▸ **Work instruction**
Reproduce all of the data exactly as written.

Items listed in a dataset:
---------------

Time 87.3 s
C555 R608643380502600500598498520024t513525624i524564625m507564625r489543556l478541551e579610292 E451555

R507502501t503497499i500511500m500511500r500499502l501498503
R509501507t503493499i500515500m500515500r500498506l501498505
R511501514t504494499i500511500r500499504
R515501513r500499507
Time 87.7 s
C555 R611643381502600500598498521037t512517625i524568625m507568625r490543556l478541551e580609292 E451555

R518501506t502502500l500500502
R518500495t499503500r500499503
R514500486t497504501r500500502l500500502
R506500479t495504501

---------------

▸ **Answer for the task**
Time 87.3 s
C555 R608643380502600500598498520024t513525624i524564625m507564625r489543556l478541551e579610292 E451555

R507502501t503497499i500511500m500511500r500499502l501498503
R509501507t503493499i500515500m500515500r500498506l501498505
R511501514t504494499i500511500r500499504
R515501513r500499507
Time 87.7 s
C555 R611643381502600500598498521037t512517625i524568625m507568625r490543556l478541551e580609292 E451555

R518501506t502502500l500500502
R518500495t499503500r500499503
R514500486t497504501r500500502l500500502
R506500479t495504501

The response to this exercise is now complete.